As the end of 2016 draws near, self-directed investors appear to be following clear trends as they look for growth outside the largest 100 stocks.
An analysis from the SelfWealth platform shows that the $621-billion self-managed superannuation fund (SMSF) sector is now showing an appetite for risk with a particular interest in small-caps.
The proportion of smaller stocks held by our members has doubled in just one year, from 9.7 per cent to 19.3 per cent by weighting.
SMSFs managed through the SelfWealth platform are likelier than average to hold small-caps. Because of the focus on equal weighting of all stocks within a portfolio on our platform, this strategy can give small-caps as much emphasis or importance as larger-cap stocks.
SMSFs are typically considered to be highly conservative, and the overall weighting heavily towards the top 20 ASX stocks as well as high-performing Exchange Traded Funds (ETFs) and Listed Investment Companies, shows this to be true.
However, the ongoing trend towards choosing traditionally riskier small-caps as part of a portfolio reveals a willingness among SMSF take risk that has previously not been asserted.
For users of SelfWealth, harnessing the power of the crowd to shape their investment strategy, success including small-cap stocks could spark a trend towards the sector, with smaller companies and indexed funds featuring in more SMSF portfolios.
Trend has strong momentum
We see this SMSF trend towards small-caps continuing into 2017 for a number of reasons.
From mid-2012 to early 2016 small-caps significantly underperformed the ASX top 100, which were boosted by the banks’ share-price surge over that period.
However, this year the S&P/ASX Small Ordinaries Index has rallied in the continued low-growth and low-interest rate environment. With a relatively stable sharemarket, and bearish expectations of continued growth in the top 100 companies, appetite for risk is growing. In the past year the Small Ords has returned 27 per cent, including dividends.

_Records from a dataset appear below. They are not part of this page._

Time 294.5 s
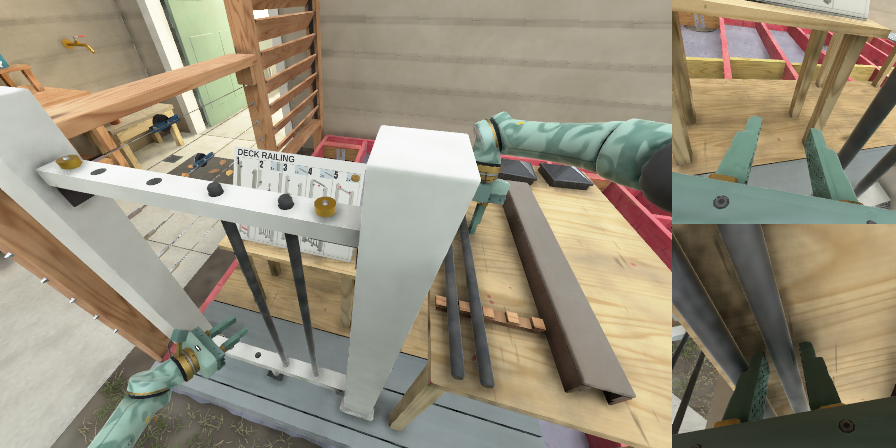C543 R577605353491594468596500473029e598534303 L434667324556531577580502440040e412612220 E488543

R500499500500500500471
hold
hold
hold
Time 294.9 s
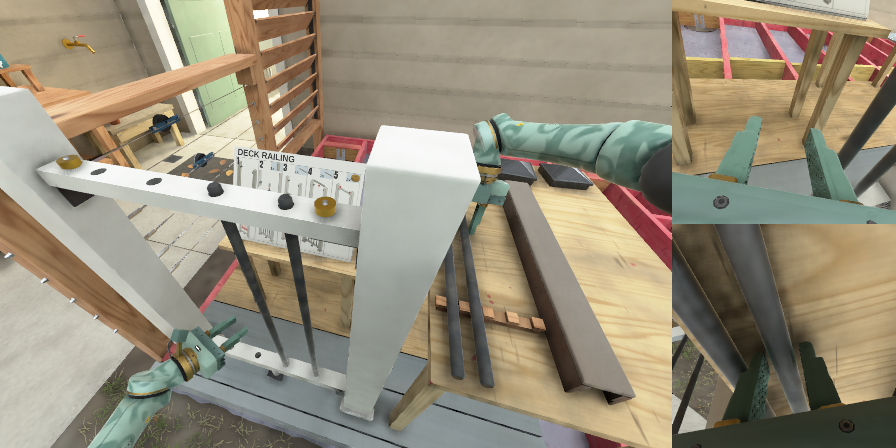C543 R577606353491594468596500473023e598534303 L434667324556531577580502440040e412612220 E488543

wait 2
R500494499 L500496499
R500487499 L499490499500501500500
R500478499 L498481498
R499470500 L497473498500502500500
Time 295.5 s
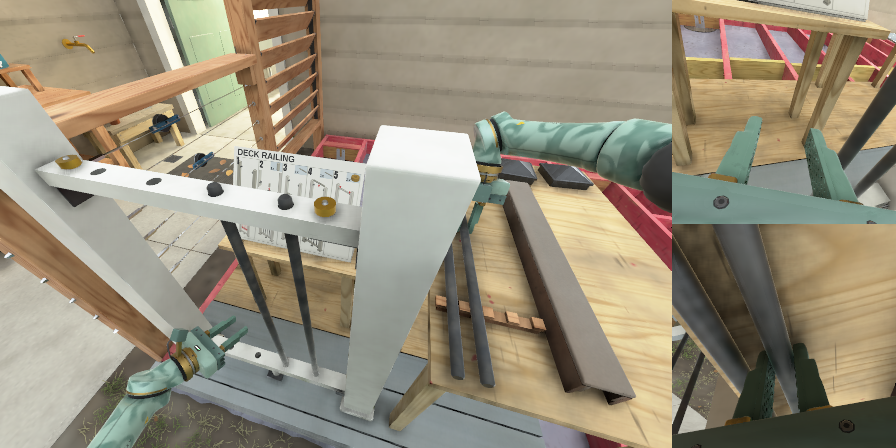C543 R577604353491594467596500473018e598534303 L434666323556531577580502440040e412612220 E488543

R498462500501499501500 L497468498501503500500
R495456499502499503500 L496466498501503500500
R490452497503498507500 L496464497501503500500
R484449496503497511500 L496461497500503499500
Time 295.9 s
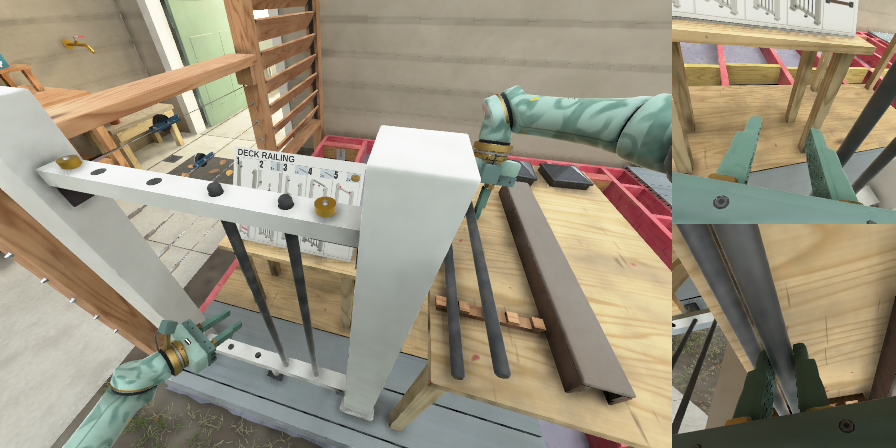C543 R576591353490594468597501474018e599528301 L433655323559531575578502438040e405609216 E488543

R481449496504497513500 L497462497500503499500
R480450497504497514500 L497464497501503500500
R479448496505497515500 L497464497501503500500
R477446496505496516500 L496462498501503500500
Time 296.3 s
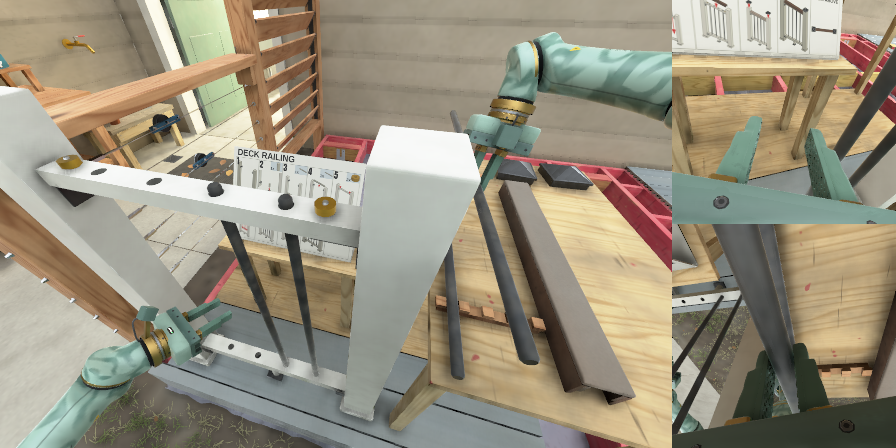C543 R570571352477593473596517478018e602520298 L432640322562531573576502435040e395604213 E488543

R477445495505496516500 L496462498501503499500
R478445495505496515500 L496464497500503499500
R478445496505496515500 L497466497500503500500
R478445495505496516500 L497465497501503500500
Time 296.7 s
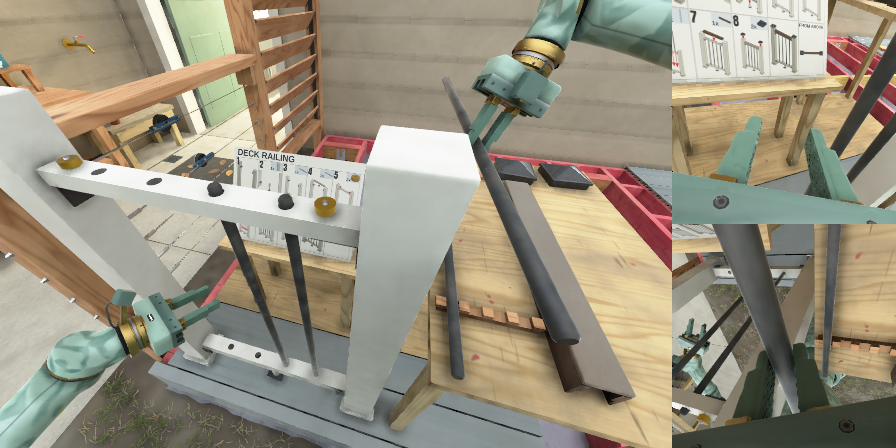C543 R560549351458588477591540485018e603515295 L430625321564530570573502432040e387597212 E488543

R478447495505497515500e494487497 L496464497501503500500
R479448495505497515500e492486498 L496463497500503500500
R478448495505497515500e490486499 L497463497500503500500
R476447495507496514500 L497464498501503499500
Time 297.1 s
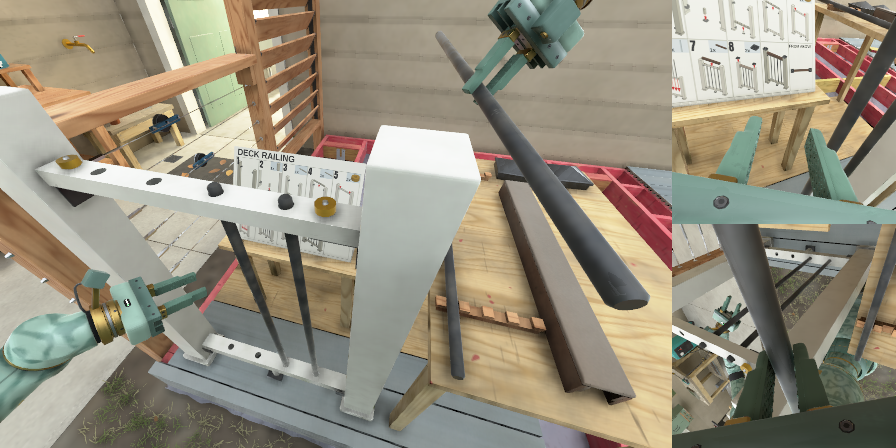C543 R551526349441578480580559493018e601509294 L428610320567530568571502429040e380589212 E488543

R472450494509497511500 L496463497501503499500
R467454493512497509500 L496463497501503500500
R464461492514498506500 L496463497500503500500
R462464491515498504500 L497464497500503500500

SelfWealth also notes a demographical trend here. More trustees in the under-54 bracket are entering the market and using the SelfWealth platform.
According to Vanguard, almost 44 per cent of people who established SMSFs in the March quarter of 2015 were under 45. These investors, which make up 37.4 per cent of overall SMSFs, are likely to have a higher-risk investment strategy.
SMSF stock allocations by sector
Across SelfWealth portfolios in 2016 there has been significant interest in the healthcare sector within SMSFs, with a 2.23 per cent increase in holdings in what are otherwise highly stable portfolios. This is in part due to strong investor sentiment with large-cap stocks, including Medibank Private and Sonic Healthcare, both of which are in the top 20 most popular stocks.
There has been a move away from mining and energy stocks, exchange-traded funds and real estate sectors. The latter is of particular interest given the low interest rates fuelling strong property growth in the past decade.
But there are signs that the property bubble could deflate, and while Australian Real Estate Investment Trusts, as well as infrastructure and government bonds, have been considered a safe haven, this may not be the case in perpetuity.
Table 1: How SMSF sector allocations are changing
Source: SelfWealth

Top 10 SMSF stocks
The top holdings of SMSFs has not significantly changed over the past year. They have tightly held their banking stocks, while CSL has climbed back into favour.
Despite changes in the lower end of the portfolio, SelfWealth reflects the broader sentiment that SMSFs are likely to remain conservative and invested in top local stocks.
One continued criticism of local SMSFs is that they can trend towards being heavily weighted in domestic stocks. Of the top 10 most popular listed ETFs, six are focused on international stocks.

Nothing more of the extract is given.